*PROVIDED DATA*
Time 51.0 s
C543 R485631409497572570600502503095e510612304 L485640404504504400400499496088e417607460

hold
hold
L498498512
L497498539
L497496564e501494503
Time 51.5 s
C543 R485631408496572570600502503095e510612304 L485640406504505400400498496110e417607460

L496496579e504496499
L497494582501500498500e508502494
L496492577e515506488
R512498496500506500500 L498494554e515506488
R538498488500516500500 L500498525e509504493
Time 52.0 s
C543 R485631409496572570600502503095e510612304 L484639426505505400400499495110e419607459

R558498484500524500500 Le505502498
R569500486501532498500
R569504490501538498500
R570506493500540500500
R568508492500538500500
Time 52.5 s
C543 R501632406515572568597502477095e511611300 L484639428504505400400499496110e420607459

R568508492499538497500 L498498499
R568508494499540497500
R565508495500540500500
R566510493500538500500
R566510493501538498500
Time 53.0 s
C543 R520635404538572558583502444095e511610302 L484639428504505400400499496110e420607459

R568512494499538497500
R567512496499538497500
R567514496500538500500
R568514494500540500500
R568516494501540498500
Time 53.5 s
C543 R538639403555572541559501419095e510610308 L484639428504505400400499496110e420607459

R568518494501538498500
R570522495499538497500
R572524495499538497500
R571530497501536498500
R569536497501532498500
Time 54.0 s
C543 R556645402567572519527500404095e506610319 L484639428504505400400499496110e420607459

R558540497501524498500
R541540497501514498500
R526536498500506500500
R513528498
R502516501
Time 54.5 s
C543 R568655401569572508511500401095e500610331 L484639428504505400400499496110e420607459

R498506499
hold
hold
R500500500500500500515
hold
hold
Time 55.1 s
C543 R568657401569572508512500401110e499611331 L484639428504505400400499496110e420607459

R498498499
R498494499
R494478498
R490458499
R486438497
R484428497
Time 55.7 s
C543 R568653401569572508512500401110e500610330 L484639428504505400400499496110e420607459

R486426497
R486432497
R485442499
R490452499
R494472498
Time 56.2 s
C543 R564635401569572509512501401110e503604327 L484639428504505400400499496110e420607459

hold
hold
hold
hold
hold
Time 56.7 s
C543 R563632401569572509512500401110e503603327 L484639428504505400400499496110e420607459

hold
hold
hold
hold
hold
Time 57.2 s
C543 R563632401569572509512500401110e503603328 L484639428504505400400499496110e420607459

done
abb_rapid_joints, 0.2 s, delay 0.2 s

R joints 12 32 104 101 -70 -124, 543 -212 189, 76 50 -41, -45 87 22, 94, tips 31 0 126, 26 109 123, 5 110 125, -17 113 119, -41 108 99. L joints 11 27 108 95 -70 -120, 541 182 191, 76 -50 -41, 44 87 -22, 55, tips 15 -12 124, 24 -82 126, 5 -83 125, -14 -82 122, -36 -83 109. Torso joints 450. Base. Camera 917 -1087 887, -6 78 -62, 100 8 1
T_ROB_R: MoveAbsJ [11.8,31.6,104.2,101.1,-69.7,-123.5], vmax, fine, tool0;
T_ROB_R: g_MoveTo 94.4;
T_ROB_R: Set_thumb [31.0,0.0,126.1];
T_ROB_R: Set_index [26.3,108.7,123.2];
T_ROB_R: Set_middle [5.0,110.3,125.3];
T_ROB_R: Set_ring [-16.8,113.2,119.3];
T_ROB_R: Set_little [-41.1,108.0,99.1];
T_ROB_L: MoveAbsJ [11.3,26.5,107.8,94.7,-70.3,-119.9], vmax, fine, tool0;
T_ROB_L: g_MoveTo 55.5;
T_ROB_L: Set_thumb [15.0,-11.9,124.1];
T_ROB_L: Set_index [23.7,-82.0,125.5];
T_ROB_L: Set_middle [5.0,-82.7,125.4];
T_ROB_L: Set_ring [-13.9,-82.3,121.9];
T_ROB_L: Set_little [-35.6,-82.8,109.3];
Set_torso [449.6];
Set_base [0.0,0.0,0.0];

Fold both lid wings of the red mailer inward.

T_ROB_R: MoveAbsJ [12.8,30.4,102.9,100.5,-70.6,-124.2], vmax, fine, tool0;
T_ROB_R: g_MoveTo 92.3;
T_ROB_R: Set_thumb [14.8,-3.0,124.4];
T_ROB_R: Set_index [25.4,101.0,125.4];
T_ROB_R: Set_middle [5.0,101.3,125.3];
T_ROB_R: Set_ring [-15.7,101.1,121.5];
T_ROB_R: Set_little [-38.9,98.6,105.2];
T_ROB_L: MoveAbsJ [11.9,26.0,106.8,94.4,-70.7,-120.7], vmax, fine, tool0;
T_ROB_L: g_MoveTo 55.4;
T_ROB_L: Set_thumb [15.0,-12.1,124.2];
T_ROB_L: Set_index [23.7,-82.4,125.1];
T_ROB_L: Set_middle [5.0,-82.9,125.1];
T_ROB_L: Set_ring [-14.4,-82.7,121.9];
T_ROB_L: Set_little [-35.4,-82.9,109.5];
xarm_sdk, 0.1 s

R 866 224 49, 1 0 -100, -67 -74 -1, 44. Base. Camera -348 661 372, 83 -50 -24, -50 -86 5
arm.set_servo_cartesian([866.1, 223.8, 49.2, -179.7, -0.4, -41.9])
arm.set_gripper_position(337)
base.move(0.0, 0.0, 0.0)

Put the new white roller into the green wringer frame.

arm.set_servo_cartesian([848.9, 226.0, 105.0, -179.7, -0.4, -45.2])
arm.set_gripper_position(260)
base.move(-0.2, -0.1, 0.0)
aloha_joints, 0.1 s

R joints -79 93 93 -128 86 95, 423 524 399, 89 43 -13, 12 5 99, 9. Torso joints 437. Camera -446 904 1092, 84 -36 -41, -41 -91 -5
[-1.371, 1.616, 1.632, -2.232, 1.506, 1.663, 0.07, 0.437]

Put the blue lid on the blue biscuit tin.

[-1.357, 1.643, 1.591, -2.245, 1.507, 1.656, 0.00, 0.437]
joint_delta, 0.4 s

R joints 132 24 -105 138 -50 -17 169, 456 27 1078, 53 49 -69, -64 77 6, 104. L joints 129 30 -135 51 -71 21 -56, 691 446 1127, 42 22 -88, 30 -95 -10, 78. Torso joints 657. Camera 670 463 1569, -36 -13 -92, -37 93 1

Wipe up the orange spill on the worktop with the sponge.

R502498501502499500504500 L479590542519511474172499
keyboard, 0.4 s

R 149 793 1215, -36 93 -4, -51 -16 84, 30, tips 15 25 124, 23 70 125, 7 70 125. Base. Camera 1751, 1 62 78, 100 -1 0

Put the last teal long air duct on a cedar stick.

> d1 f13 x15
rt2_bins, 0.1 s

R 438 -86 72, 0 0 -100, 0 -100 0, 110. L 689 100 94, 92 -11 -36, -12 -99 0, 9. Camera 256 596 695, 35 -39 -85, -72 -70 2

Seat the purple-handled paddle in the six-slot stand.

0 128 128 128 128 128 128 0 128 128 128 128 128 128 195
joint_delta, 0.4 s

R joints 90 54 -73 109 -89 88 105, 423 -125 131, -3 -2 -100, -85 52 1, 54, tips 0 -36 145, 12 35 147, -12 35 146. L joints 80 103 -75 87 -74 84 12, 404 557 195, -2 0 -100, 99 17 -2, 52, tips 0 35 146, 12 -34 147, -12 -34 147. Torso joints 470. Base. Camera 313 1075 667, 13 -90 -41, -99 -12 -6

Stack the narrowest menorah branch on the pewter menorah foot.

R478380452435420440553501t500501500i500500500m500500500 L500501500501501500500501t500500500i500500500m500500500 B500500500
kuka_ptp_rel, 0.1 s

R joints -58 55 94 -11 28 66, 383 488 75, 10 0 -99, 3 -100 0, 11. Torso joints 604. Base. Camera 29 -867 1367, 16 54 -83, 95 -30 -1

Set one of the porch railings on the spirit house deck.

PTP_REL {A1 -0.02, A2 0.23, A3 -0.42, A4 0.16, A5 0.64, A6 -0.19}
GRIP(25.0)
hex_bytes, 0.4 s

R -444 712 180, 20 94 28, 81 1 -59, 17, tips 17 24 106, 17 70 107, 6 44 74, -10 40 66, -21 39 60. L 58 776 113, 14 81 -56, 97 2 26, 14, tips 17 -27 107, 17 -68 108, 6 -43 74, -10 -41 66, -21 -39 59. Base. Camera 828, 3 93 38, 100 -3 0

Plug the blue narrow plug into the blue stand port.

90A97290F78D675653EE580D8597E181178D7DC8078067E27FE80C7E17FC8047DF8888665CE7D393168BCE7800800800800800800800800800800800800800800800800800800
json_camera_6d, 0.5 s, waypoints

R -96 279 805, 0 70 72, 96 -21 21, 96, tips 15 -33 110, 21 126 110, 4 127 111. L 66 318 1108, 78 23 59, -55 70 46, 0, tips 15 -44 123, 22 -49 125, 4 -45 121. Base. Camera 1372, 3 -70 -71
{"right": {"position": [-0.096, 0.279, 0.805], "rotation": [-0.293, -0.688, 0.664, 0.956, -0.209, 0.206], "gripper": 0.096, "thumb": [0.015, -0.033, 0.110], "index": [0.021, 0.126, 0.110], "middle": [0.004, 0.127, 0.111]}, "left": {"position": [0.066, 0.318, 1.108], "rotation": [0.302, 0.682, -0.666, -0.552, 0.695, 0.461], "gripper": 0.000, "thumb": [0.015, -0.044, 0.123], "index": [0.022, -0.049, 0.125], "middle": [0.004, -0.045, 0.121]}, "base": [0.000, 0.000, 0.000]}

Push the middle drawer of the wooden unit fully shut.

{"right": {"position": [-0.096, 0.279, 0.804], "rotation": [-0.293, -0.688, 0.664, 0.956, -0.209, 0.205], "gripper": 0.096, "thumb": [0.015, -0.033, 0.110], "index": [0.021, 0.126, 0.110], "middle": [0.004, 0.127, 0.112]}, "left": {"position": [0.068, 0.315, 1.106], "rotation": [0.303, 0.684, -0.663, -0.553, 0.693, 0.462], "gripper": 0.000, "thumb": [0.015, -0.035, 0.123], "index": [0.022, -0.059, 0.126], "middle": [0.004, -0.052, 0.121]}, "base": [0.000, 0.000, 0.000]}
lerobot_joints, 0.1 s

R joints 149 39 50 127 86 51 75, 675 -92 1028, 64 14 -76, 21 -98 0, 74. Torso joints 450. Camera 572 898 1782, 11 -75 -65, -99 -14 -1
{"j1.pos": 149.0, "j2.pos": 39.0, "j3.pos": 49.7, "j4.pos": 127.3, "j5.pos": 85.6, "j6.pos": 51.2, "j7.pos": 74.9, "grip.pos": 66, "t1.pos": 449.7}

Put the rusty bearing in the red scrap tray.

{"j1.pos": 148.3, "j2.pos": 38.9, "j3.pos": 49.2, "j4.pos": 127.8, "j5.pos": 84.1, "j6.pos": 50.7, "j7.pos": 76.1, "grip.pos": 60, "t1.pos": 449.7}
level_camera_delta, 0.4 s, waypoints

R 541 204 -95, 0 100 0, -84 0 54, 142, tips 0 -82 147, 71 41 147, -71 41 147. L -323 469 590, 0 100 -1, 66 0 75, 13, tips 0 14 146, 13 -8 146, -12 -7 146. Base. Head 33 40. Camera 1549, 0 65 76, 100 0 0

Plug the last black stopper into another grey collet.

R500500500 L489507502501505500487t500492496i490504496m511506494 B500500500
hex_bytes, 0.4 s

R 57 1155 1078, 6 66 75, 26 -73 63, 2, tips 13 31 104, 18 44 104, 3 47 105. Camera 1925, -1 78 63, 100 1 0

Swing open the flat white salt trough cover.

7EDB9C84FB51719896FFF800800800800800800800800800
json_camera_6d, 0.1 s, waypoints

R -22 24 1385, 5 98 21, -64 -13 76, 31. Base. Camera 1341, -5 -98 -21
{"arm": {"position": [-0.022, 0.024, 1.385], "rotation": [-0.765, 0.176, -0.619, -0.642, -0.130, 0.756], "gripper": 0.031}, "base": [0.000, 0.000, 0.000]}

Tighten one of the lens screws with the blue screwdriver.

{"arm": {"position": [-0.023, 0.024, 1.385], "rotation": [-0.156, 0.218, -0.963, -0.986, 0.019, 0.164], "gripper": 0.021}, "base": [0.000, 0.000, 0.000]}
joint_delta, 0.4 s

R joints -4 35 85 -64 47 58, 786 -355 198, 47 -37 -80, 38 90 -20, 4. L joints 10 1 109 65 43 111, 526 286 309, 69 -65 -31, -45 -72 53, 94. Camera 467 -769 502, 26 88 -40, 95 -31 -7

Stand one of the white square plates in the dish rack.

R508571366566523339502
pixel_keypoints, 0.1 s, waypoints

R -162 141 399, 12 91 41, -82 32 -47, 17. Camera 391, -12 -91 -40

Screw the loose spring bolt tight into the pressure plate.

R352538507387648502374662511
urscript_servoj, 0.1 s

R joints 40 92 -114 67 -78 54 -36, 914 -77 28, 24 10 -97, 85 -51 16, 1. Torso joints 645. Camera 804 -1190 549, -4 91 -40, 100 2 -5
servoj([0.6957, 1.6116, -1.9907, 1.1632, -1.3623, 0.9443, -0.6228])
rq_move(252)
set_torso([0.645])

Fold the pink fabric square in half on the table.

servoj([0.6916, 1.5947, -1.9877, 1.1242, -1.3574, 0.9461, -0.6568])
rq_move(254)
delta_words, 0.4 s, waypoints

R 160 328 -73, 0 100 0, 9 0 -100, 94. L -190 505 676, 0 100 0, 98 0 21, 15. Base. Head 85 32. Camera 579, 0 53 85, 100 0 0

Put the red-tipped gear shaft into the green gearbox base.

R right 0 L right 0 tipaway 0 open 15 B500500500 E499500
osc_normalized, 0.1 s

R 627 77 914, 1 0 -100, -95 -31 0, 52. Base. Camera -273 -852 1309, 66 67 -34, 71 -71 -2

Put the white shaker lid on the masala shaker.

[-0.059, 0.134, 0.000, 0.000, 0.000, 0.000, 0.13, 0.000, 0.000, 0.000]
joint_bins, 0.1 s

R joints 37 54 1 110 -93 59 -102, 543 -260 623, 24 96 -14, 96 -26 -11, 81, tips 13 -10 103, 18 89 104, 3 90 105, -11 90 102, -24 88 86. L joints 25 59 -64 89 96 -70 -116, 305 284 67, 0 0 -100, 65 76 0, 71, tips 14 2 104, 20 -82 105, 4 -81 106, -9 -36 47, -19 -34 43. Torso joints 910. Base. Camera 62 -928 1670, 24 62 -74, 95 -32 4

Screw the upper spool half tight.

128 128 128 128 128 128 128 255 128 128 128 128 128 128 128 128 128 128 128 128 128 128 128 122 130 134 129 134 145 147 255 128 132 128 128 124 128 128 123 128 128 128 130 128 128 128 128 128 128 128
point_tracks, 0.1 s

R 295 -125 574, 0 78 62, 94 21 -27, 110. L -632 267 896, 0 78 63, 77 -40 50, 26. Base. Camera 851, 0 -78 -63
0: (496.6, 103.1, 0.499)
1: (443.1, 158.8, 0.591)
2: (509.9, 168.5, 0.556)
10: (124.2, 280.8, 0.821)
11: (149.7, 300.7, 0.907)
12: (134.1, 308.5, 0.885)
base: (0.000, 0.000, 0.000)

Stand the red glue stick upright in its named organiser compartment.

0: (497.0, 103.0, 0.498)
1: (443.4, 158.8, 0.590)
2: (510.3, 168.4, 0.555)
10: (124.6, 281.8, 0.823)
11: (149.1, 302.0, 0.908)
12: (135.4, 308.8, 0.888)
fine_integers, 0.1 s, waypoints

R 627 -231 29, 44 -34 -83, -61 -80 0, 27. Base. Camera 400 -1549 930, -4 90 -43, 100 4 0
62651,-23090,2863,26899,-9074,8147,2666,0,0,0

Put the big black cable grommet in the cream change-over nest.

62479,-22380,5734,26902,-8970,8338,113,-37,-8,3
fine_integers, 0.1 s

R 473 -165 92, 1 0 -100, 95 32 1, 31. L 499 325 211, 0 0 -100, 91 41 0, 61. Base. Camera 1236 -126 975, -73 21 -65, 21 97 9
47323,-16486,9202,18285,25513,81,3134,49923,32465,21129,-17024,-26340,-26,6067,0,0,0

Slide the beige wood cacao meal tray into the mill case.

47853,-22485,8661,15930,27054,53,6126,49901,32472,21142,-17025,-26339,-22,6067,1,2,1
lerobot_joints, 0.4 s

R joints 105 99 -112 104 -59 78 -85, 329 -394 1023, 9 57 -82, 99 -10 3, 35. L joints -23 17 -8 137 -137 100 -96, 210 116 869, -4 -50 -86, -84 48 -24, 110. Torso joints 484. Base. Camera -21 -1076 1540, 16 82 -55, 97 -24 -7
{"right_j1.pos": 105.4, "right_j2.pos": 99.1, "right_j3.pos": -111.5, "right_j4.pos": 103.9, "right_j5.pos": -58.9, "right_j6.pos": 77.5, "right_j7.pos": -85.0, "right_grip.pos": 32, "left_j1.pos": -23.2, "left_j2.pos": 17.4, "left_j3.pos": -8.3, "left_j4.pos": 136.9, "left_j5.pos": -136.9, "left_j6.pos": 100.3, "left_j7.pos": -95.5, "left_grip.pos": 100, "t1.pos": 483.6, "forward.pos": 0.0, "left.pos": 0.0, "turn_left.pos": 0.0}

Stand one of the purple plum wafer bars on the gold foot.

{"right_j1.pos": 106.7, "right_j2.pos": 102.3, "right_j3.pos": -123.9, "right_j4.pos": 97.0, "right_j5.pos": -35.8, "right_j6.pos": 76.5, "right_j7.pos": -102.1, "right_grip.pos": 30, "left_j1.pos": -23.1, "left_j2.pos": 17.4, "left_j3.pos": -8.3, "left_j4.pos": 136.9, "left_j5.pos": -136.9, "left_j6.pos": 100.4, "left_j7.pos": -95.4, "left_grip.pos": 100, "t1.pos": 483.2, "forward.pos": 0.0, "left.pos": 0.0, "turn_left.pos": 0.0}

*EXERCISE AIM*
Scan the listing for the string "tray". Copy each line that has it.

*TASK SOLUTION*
Put the rusty bearing in the red scrap tray.
Slide the beige wood cacao meal tray into the mill case.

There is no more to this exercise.